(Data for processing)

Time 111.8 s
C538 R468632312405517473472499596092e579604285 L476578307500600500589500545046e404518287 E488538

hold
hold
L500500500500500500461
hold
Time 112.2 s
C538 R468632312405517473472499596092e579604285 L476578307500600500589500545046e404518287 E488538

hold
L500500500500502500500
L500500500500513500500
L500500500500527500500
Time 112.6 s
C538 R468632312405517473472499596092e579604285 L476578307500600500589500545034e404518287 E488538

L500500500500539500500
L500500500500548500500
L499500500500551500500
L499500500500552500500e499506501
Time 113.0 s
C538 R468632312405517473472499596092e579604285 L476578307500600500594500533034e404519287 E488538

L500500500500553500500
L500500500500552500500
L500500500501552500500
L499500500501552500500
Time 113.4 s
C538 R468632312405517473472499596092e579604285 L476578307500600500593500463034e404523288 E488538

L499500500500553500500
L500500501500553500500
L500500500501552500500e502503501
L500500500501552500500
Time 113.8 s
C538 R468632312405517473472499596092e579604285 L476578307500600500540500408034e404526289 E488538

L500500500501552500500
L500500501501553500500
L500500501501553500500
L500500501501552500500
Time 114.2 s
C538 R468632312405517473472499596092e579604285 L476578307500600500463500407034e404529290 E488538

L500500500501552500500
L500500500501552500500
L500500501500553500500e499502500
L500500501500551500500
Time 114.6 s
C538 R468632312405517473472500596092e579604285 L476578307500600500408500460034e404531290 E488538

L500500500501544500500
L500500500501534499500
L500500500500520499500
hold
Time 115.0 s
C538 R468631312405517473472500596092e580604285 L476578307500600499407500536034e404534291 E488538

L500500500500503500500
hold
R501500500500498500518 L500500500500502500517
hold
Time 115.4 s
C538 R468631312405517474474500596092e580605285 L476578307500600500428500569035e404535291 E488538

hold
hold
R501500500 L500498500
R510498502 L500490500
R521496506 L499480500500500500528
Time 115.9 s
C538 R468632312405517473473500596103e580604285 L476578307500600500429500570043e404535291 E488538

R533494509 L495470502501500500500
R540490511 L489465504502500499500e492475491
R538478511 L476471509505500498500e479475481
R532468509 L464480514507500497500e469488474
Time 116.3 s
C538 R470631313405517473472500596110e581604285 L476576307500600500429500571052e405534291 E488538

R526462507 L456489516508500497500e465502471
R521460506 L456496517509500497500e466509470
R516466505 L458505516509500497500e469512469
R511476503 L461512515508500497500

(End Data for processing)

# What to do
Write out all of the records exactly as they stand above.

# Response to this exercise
Time 111.8 s
C538 R468632312405517473472499596092e579604285 L476578307500600500589500545046e404518287 E488538

hold
hold
L500500500500500500461
hold
Time 112.2 s
C538 R468632312405517473472499596092e579604285 L476578307500600500589500545046e404518287 E488538

hold
L500500500500502500500
L500500500500513500500
L500500500500527500500
Time 112.6 s
C538 R468632312405517473472499596092e579604285 L476578307500600500589500545034e404518287 E488538

L500500500500539500500
L500500500500548500500
L499500500500551500500
L499500500500552500500e499506501
Time 113.0 s
C538 R468632312405517473472499596092e579604285 L476578307500600500594500533034e404519287 E488538

L500500500500553500500
L500500500500552500500
L500500500501552500500
L499500500501552500500
Time 113.4 s
C538 R468632312405517473472499596092e579604285 L476578307500600500593500463034e404523288 E488538

L499500500500553500500
L500500501500553500500
L500500500501552500500e502503501
L500500500501552500500
Time 113.8 s
C538 R468632312405517473472499596092e579604285 L476578307500600500540500408034e404526289 E488538

L500500500501552500500
L500500501501553500500
L500500501501553500500
L500500501501552500500
Time 114.2 s
C538 R468632312405517473472499596092e579604285 L476578307500600500463500407034e404529290 E488538

L500500500501552500500
L500500500501552500500
L500500501500553500500e499502500
L500500501500551500500
Time 114.6 s
C538 R468632312405517473472500596092e579604285 L476578307500600500408500460034e404531290 E488538

L500500500501544500500
L500500500501534499500
L500500500500520499500
hold
Time 115.0 s
C538 R468631312405517473472500596092e580604285 L476578307500600499407500536034e404534291 E488538

L500500500500503500500
hold
R501500500500498500518 L500500500500502500517
hold
Time 115.4 s
C538 R468631312405517474474500596092e580605285 L476578307500600500428500569035e404535291 E488538

hold
hold
R501500500 L500498500
R510498502 L500490500
R521496506 L499480500500500500528
Time 115.9 s
C538 R468632312405517473473500596103e580604285 L476578307500600500429500570043e404535291 E488538

R533494509 L495470502501500500500
R540490511 L489465504502500499500e492475491
R538478511 L476471509505500498500e479475481
R532468509 L464480514507500497500e469488474
Time 116.3 s
C538 R470631313405517473472500596110e581604285 L476576307500600500429500571052e405534291 E488538

R526462507 L456489516508500497500e465502471
R521460506 L456496517509500497500e466509470
R516466505 L458505516509500497500e469512469
R511476503 L461512515508500497500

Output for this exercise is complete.